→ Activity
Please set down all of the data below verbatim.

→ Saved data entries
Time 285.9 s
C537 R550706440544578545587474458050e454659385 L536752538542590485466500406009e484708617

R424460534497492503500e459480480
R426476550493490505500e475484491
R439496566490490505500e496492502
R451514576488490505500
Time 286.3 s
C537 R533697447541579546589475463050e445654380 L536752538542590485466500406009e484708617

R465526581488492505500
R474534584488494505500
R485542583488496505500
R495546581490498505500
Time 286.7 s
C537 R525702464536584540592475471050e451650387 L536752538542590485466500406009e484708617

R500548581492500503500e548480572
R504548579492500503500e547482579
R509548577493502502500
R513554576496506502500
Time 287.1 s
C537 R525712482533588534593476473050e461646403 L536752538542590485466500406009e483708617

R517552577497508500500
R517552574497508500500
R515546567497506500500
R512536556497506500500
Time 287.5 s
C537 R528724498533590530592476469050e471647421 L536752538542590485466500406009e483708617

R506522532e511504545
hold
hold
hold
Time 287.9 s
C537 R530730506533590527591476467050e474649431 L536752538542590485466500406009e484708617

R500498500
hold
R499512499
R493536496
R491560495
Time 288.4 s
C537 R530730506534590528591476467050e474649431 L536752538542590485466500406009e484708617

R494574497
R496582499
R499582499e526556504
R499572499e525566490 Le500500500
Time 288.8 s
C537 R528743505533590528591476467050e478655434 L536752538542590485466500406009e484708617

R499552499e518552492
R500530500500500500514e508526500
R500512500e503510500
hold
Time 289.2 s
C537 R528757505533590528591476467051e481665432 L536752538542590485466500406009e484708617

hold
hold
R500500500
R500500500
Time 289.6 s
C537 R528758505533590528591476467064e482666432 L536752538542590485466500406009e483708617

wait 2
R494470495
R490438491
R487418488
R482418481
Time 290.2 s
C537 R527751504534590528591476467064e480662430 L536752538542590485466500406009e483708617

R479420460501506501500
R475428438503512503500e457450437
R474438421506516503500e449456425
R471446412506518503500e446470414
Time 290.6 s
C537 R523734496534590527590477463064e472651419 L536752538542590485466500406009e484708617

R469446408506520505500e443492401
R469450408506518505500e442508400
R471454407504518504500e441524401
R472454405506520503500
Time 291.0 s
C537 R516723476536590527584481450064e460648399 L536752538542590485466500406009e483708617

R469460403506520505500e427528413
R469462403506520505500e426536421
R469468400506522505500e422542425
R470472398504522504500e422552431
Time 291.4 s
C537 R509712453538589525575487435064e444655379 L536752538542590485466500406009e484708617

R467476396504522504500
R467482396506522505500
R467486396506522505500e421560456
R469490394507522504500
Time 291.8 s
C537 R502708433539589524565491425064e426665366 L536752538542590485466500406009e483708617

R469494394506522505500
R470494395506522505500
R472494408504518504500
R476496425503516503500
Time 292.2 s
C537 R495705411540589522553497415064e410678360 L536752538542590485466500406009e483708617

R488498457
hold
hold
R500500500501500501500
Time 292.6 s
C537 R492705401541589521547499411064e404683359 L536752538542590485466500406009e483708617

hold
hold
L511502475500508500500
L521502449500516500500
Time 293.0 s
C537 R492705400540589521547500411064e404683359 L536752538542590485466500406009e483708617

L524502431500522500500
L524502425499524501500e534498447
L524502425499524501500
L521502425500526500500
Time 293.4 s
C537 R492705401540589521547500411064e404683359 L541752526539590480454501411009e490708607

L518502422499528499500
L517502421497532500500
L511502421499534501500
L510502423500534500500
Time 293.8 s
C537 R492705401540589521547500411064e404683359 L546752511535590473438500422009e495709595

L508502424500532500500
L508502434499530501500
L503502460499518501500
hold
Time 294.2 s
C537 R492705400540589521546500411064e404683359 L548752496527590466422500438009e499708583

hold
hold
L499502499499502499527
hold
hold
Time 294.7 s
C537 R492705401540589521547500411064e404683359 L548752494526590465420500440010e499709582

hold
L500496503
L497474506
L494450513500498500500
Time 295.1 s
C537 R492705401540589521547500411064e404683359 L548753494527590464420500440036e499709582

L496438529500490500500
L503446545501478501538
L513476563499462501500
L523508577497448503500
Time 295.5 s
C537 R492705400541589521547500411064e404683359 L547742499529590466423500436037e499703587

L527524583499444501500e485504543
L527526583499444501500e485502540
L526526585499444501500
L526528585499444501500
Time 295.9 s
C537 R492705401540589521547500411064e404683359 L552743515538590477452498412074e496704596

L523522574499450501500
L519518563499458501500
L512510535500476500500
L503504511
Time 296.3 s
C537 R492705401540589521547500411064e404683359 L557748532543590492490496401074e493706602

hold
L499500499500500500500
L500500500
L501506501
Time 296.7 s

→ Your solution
Time 285.9 s
C537 R550706440544578545587474458050e454659385 L536752538542590485466500406009e484708617

R424460534497492503500e459480480
R426476550493490505500e475484491
R439496566490490505500e496492502
R451514576488490505500
Time 286.3 s
C537 R533697447541579546589475463050e445654380 L536752538542590485466500406009e484708617

R465526581488492505500
R474534584488494505500
R485542583488496505500
R495546581490498505500
Time 286.7 s
C537 R525702464536584540592475471050e451650387 L536752538542590485466500406009e484708617

R500548581492500503500e548480572
R504548579492500503500e547482579
R509548577493502502500
R513554576496506502500
Time 287.1 s
C537 R525712482533588534593476473050e461646403 L536752538542590485466500406009e483708617

R517552577497508500500
R517552574497508500500
R515546567497506500500
R512536556497506500500
Time 287.5 s
C537 R528724498533590530592476469050e471647421 L536752538542590485466500406009e483708617

R506522532e511504545
hold
hold
hold
Time 287.9 s
C537 R530730506533590527591476467050e474649431 L536752538542590485466500406009e484708617

R500498500
hold
R499512499
R493536496
R491560495
Time 288.4 s
C537 R530730506534590528591476467050e474649431 L536752538542590485466500406009e484708617

R494574497
R496582499
R499582499e526556504
R499572499e525566490 Le500500500
Time 288.8 s
C537 R528743505533590528591476467050e478655434 L536752538542590485466500406009e484708617

R499552499e518552492
R500530500500500500514e508526500
R500512500e503510500
hold
Time 289.2 s
C537 R528757505533590528591476467051e481665432 L536752538542590485466500406009e484708617

hold
hold
R500500500
R500500500
Time 289.6 s
C537 R528758505533590528591476467064e482666432 L536752538542590485466500406009e483708617

wait 2
R494470495
R490438491
R487418488
R482418481
Time 290.2 s
C537 R527751504534590528591476467064e480662430 L536752538542590485466500406009e483708617

R479420460501506501500
R475428438503512503500e457450437
R474438421506516503500e449456425
R471446412506518503500e446470414
Time 290.6 s
C537 R523734496534590527590477463064e472651419 L536752538542590485466500406009e484708617

R469446408506520505500e443492401
R469450408506518505500e442508400
R471454407504518504500e441524401
R472454405506520503500
Time 291.0 s
C537 R516723476536590527584481450064e460648399 L536752538542590485466500406009e483708617

R469460403506520505500e427528413
R469462403506520505500e426536421
R469468400506522505500e422542425
R470472398504522504500e422552431
Time 291.4 s
C537 R509712453538589525575487435064e444655379 L536752538542590485466500406009e484708617

R467476396504522504500
R467482396506522505500
R467486396506522505500e421560456
R469490394507522504500
Time 291.8 s
C537 R502708433539589524565491425064e426665366 L536752538542590485466500406009e483708617

R469494394506522505500
R470494395506522505500
R472494408504518504500
R476496425503516503500
Time 292.2 s
C537 R495705411540589522553497415064e410678360 L536752538542590485466500406009e483708617

R488498457
hold
hold
R500500500501500501500
Time 292.6 s
C537 R492705401541589521547499411064e404683359 L536752538542590485466500406009e483708617

hold
hold
L511502475500508500500
L521502449500516500500
Time 293.0 s
C537 R492705400540589521547500411064e404683359 L536752538542590485466500406009e483708617

L524502431500522500500
L524502425499524501500e534498447
L524502425499524501500
L521502425500526500500
Time 293.4 s
C537 R492705401540589521547500411064e404683359 L541752526539590480454501411009e490708607

L518502422499528499500
L517502421497532500500
L511502421499534501500
L510502423500534500500
Time 293.8 s
C537 R492705401540589521547500411064e404683359 L546752511535590473438500422009e495709595

L508502424500532500500
L508502434499530501500
L503502460499518501500
hold
Time 294.2 s
C537 R492705400540589521546500411064e404683359 L548752496527590466422500438009e499708583

hold
hold
L499502499499502499527
hold
hold
Time 294.7 s
C537 R492705401540589521547500411064e404683359 L548752494526590465420500440010e499709582

hold
L500496503
L497474506
L494450513500498500500
Time 295.1 s
C537 R492705401540589521547500411064e404683359 L548753494527590464420500440036e499709582

L496438529500490500500
L503446545501478501538
L513476563499462501500
L523508577497448503500
Time 295.5 s
C537 R492705400541589521547500411064e404683359 L547742499529590466423500436037e499703587

L527524583499444501500e485504543
L527526583499444501500e485502540
L526526585499444501500
L526528585499444501500
Time 295.9 s
C537 R492705401540589521547500411064e404683359 L552743515538590477452498412074e496704596

L523522574499450501500
L519518563499458501500
L512510535500476500500
L503504511
Time 296.3 s
C537 R492705401540589521547500411064e404683359 L557748532543590492490496401074e493706602

hold
L499500499500500500500
L500500500
L501506501
Time 296.7 s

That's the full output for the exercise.